You will find calls that look like:
batch: [
...person.createTask({ url: 'https://github.com/martinheidegger' })
]
what happens here is that the getTaskDef
identifies a key
for the task object.
Based on this key
...
... createTask
will look if there is already this resource stored at key
.
... if one resource is found an no task is returned []
... if no resource is found, it will look if there is another task already sheduled for this resource and only if not will return an Array with the created task!
A simplified taskProcessor
exists that does the same thing but is not bound
to a resource in the level-db; just an abstract key.
To collect all information on repositories/packages, multiple tasks may be run.

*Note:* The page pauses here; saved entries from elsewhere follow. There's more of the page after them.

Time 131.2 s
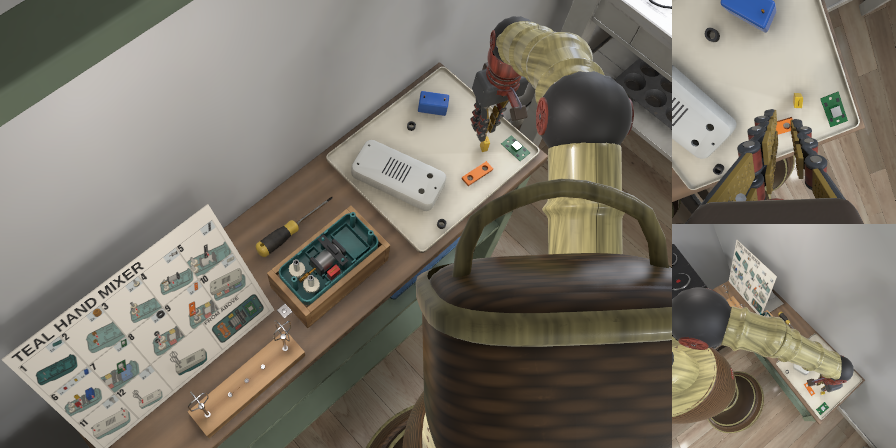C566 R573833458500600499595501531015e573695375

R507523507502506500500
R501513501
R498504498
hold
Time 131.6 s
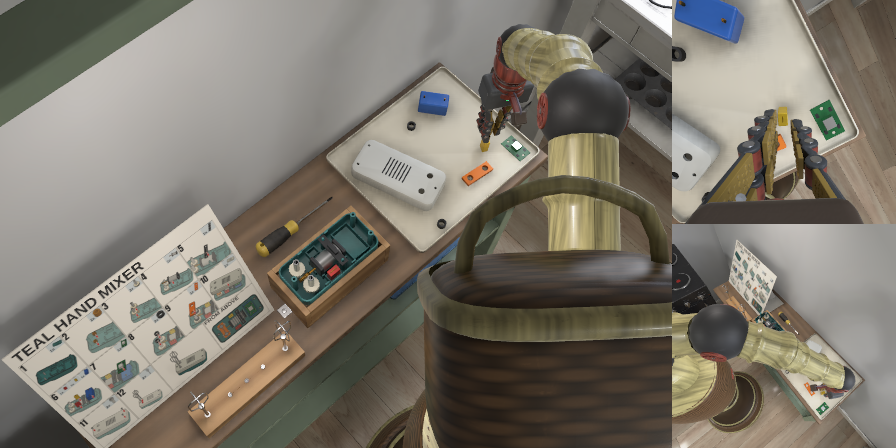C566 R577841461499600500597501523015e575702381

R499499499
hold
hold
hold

In order for the tasks to not collide, there is a key-format that gets combined
in the process/finalize.mjs
task!
It combines level-db keys as follows:
const entries = [
{ key: 'foo', value: { base: 'value' } },
{ key: 'foo#bar', value: 'direct' },
{ key: 'foo#list+1', value: 'a' },
{ key: 'foo#list+2', value: 'b' }
]
const collected = collect(entries)
{
foo: {
base: 'value',
bar: 'direct',
baz: {
deep: 1,
deeper: 2
},
list: ['a', 'b']
}
}
It is in the responsibility of the developer to sanitize the fields 😰 Currently it does not support deep hierarchies!

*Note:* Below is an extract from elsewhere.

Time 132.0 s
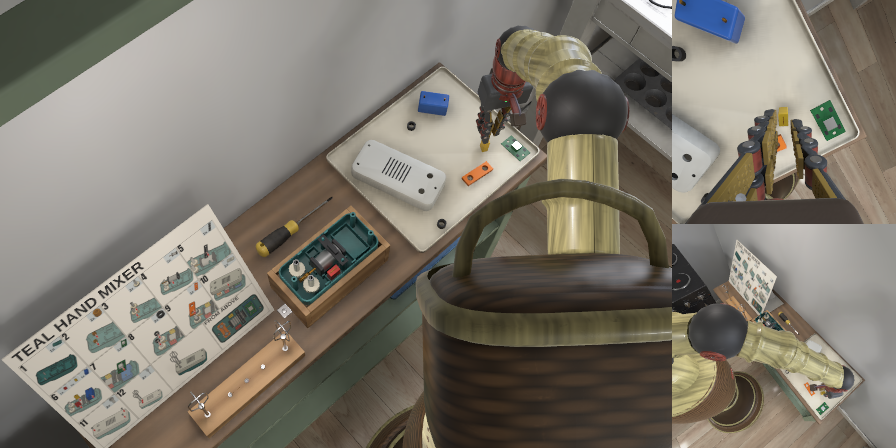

You may be surprised at the complexity of this project. 😅 Here are some of the important things that explain it.
You can pause the run at any time without fearing data loss by simply stopping the command-line process! Restarting it without a special flag will resume! In order to do that every task will end with one level-db write operation!
Most API's have a rate limit! We attempt to not run into them, but if we do it will restart the tasks!
Trying to look up dependents of our projects is a very time consuming task where the tree is huge.
There are monorepos out there which can cause us to possibly have multiple packages per repository.
The API (particularly githubs API) can result in 404 relationships.
We currently trust the npm users to inform on their identity truthfully to create better links in the data structure. (This may need to be revised).